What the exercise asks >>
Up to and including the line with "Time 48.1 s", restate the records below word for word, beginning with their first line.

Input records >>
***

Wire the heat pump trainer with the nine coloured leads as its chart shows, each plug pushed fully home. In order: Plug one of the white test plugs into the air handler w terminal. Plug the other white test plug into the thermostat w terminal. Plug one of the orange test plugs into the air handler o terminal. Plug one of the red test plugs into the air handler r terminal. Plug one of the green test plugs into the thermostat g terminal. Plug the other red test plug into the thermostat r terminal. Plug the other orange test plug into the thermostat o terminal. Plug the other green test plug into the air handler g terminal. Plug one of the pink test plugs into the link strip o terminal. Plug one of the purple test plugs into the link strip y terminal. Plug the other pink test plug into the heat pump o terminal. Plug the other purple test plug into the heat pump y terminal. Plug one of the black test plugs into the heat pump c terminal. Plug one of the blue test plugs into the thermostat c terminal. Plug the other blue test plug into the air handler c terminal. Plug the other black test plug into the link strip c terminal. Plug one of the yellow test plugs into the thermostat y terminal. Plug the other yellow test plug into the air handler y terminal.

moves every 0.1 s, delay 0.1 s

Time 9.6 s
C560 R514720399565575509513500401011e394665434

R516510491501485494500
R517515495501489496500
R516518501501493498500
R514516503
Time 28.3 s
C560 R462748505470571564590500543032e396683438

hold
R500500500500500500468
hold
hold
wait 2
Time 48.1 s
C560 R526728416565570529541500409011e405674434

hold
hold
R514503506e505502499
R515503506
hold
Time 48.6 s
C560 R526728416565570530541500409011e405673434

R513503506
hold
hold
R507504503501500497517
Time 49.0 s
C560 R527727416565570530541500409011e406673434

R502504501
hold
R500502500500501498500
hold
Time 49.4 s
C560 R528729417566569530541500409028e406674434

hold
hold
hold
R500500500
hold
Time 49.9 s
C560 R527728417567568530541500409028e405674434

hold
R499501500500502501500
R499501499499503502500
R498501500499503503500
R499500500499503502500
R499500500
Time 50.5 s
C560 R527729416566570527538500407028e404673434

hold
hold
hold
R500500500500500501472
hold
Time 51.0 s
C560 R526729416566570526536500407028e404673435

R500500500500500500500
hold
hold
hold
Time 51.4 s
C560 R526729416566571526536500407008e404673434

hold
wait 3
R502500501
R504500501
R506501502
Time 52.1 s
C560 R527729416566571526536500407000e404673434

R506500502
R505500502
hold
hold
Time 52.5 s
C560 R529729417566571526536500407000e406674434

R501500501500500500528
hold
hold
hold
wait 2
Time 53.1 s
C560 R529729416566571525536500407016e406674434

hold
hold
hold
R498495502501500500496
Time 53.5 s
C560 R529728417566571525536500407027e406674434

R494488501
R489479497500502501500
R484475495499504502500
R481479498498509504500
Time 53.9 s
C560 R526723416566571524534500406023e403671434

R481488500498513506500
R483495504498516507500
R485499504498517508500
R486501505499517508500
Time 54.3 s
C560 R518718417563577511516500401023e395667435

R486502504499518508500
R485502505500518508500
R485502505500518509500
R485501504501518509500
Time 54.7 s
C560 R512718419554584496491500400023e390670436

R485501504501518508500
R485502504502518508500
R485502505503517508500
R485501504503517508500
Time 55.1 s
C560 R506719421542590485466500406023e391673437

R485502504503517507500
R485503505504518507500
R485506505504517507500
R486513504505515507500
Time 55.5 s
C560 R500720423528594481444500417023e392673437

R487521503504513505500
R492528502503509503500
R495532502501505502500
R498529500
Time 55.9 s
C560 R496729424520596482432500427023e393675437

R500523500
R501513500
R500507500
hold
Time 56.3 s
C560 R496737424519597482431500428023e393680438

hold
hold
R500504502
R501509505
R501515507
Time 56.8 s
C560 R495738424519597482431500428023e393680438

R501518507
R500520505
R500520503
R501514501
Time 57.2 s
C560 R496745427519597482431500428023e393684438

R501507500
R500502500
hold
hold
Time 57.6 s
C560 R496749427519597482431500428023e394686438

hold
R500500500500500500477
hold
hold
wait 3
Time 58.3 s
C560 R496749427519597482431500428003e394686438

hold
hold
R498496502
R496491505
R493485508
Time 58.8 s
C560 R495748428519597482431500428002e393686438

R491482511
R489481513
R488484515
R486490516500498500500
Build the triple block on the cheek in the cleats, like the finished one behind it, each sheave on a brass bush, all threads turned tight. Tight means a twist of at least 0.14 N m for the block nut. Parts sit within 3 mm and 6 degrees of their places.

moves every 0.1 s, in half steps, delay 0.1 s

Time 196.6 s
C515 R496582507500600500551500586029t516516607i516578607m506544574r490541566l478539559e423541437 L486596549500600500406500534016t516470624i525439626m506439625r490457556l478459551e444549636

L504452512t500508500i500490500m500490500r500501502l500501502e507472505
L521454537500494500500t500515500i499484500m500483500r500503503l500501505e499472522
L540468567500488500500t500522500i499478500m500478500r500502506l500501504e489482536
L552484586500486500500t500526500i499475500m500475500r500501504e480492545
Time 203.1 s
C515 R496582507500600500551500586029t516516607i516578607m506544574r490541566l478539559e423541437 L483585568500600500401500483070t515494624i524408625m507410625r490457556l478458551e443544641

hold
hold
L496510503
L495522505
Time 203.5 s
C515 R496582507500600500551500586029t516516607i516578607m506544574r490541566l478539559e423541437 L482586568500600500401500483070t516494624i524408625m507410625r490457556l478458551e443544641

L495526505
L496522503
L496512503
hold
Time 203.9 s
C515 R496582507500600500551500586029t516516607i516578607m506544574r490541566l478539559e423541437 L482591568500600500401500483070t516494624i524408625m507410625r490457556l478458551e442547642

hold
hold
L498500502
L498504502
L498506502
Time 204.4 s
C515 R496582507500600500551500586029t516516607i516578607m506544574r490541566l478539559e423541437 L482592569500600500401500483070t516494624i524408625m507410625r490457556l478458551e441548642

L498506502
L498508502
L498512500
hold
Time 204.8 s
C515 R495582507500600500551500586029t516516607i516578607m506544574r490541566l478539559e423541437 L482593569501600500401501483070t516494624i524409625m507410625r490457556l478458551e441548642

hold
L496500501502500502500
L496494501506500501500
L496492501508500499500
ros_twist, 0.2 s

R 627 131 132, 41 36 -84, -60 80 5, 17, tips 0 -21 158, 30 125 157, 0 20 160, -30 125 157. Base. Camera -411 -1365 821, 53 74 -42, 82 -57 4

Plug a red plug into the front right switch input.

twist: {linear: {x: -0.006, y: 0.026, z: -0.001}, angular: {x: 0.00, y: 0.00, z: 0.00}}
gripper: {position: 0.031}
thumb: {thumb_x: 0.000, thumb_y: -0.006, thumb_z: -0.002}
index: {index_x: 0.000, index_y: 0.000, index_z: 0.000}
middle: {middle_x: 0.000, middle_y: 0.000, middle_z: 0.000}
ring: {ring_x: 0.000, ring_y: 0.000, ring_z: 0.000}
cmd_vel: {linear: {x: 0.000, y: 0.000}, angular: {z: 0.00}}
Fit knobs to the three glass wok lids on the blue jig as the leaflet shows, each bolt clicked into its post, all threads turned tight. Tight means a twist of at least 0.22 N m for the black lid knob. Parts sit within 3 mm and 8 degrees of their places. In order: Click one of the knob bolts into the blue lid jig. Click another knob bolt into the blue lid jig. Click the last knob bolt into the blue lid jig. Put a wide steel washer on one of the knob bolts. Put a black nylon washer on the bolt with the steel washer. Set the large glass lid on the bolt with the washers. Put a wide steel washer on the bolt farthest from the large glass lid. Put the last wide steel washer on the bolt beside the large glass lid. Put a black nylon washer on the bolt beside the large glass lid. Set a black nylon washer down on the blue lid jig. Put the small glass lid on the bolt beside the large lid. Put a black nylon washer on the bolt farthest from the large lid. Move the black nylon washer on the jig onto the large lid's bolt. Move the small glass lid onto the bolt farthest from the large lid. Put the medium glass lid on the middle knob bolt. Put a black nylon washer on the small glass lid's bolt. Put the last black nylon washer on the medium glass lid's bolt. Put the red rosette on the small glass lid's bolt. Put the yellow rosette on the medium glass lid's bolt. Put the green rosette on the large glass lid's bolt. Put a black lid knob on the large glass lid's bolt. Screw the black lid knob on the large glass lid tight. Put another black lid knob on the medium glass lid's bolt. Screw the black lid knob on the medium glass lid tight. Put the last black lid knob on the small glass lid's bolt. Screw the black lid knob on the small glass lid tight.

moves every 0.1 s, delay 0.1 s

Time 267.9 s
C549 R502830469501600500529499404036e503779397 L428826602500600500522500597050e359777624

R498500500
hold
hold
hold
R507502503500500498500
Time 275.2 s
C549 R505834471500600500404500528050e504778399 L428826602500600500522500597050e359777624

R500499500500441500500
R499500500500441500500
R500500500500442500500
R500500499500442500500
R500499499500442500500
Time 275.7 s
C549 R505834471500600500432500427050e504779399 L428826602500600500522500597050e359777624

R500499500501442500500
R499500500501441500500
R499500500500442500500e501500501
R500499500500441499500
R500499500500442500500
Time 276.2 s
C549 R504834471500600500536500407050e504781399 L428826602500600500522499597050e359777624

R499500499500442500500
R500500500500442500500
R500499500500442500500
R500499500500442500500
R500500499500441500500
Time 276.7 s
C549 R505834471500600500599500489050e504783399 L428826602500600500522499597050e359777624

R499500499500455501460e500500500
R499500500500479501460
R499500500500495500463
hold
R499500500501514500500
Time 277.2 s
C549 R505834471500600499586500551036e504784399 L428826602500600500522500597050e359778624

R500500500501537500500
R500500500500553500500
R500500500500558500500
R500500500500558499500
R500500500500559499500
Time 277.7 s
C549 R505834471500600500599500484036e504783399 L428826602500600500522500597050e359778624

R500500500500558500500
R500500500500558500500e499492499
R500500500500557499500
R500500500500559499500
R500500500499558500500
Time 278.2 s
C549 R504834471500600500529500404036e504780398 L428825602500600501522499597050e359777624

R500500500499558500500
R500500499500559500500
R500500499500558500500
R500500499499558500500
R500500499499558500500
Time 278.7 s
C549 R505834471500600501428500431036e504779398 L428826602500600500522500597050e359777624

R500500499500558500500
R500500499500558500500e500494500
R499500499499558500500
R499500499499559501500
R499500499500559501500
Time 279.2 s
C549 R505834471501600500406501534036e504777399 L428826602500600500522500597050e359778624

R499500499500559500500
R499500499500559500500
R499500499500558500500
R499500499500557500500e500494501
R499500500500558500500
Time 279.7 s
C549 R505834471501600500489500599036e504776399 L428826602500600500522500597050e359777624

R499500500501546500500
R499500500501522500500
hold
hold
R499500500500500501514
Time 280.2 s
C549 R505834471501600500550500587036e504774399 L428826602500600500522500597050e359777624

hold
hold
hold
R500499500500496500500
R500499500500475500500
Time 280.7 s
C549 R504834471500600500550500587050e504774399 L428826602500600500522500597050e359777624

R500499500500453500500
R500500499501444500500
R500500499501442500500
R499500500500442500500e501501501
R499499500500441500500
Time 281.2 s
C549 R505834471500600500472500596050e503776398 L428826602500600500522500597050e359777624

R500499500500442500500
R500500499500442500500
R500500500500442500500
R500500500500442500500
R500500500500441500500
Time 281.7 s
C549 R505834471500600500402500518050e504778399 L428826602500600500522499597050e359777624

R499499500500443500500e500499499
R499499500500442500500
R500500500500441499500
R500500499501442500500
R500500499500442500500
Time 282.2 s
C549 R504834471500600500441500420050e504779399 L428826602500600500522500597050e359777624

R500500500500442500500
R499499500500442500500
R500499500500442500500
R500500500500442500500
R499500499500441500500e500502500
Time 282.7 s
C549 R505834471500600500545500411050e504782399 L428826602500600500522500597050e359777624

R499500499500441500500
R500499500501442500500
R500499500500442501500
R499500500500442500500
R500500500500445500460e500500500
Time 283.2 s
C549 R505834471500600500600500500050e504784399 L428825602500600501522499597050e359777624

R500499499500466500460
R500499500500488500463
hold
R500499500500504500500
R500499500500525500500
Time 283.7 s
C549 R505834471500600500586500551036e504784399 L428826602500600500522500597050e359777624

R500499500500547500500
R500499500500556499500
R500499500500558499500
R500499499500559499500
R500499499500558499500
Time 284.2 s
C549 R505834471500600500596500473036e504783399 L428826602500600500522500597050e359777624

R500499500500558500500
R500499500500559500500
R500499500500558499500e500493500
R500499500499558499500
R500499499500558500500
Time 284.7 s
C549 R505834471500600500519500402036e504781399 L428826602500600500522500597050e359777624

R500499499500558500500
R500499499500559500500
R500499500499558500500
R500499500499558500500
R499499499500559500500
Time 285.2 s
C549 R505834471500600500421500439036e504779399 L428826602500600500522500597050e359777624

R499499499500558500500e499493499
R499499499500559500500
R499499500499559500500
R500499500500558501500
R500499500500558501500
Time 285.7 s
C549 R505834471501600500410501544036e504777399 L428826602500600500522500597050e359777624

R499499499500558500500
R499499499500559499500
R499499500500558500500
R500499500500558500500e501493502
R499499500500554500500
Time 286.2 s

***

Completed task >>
Wire the heat pump trainer with the nine coloured leads as its chart shows, each plug pushed fully home. In order: Plug one of the white test plugs into the air handler w terminal. Plug the other white test plug into the thermostat w terminal. Plug one of the orange test plugs into the air handler o terminal. Plug one of the red test plugs into the air handler r terminal. Plug one of the green test plugs into the thermostat g terminal. Plug the other red test plug into the thermostat r terminal. Plug the other orange test plug into the thermostat o terminal. Plug the other green test plug into the air handler g terminal. Plug one of the pink test plugs into the link strip o terminal. Plug one of the purple test plugs into the link strip y terminal. Plug the other pink test plug into the heat pump o terminal. Plug the other purple test plug into the heat pump y terminal. Plug one of the black test plugs into the heat pump c terminal. Plug one of the blue test plugs into the thermostat c terminal. Plug the other blue test plug into the air handler c terminal. Plug the other black test plug into the link strip c terminal. Plug one of the yellow test plugs into the thermostat y terminal. Plug the other yellow test plug into the air handler y terminal.

moves every 0.1 s, delay 0.1 s

Time 9.6 s
C560 R514720399565575509513500401011e394665434

R516510491501485494500
R517515495501489496500
R516518501501493498500
R514516503
Time 28.3 s
C560 R462748505470571564590500543032e396683438

hold
R500500500500500500468
hold
hold
wait 2
Time 48.1 s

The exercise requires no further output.